US News

EPA official gets 32 months in $1M phony CIA agent scam

WASHINGTON – A senior federal official who convinced his bosses he needed months off to work as a CIA agent was sentenced to 32 months in prison on Wednesday.

John C. Beale, who was the highest paid official of the Environmental Protection Agency and a leading authority on climate change, said he was ashamed of his double life.

“Why did I do this? Greed – simple greed – and I’m ashamed of that greed,” he told federal Judge Ellen Huvelle.

He added that he may have carried out his 12-year deception because it gave him a “sense of excitement” and a “rush.”

“It was something like an addiction,” he said in court in his first public comments on his case.

Beale has already paid back nearly $900,000 in wages the was improperly paid and still owes another $500,000 for expenses he improperly collected.

“I’ve had better days,” Beale, 65, told The Post after sentencing. “It could have been much worse.”

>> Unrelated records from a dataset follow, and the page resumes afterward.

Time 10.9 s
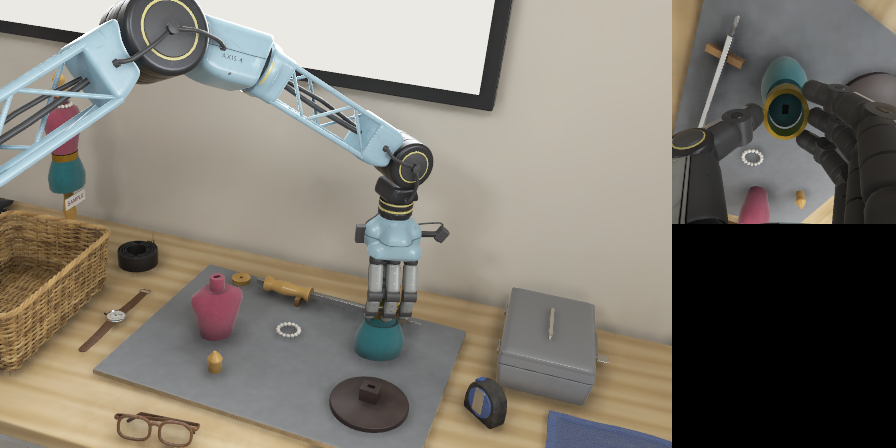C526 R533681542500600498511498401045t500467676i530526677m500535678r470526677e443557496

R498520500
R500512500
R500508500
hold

Beale faced up to 37 months in prison. Huvelle declined to fine him additionally, saying “he is paying a hefty amount in every which way.”

Prosecutors said that beginning in 2000 Beale told his superiors he needed to take a day off each week because of his work for the CIA. But they didn’t learn until early this year that he had never worked for the spy agency.

He didn’t show up for six months in 2008, and eventually conned the EPA out of 2 ½ years of salary for work he never performed.

In court on Wednesday Beale also cleared up a mystery – what was he doing when he wasn’t at his EPA desk?

“I spent time exercising. I spent a lot of time working on my house,” he said.

Prosecutor James Smith told the court that Beale’s “lies have turned him into a poster child for what is wrong with the federal government.”

Beale was not accompanied by family members to court Wednesday. He requested to go to the Otisville, NY federal prison or another facility within two hours of New York City because his wife Mary has moved to Manhattan.

Investigators uncovered Beale’s double life as well as financial irregularities at the EPA.

For example, he was given a 25 percent retention bonus that boosted his salary to $206,000 a year – and was still being paid more than a year after he retired.

In addition, Beale lived lavishly at the taxpayers’ expense. He booked first class tickets on 70 percent of 33 flights — and billed the feds for six business trips to Los Angeles when he was visiting relatives in Bakersfield 120 miles away.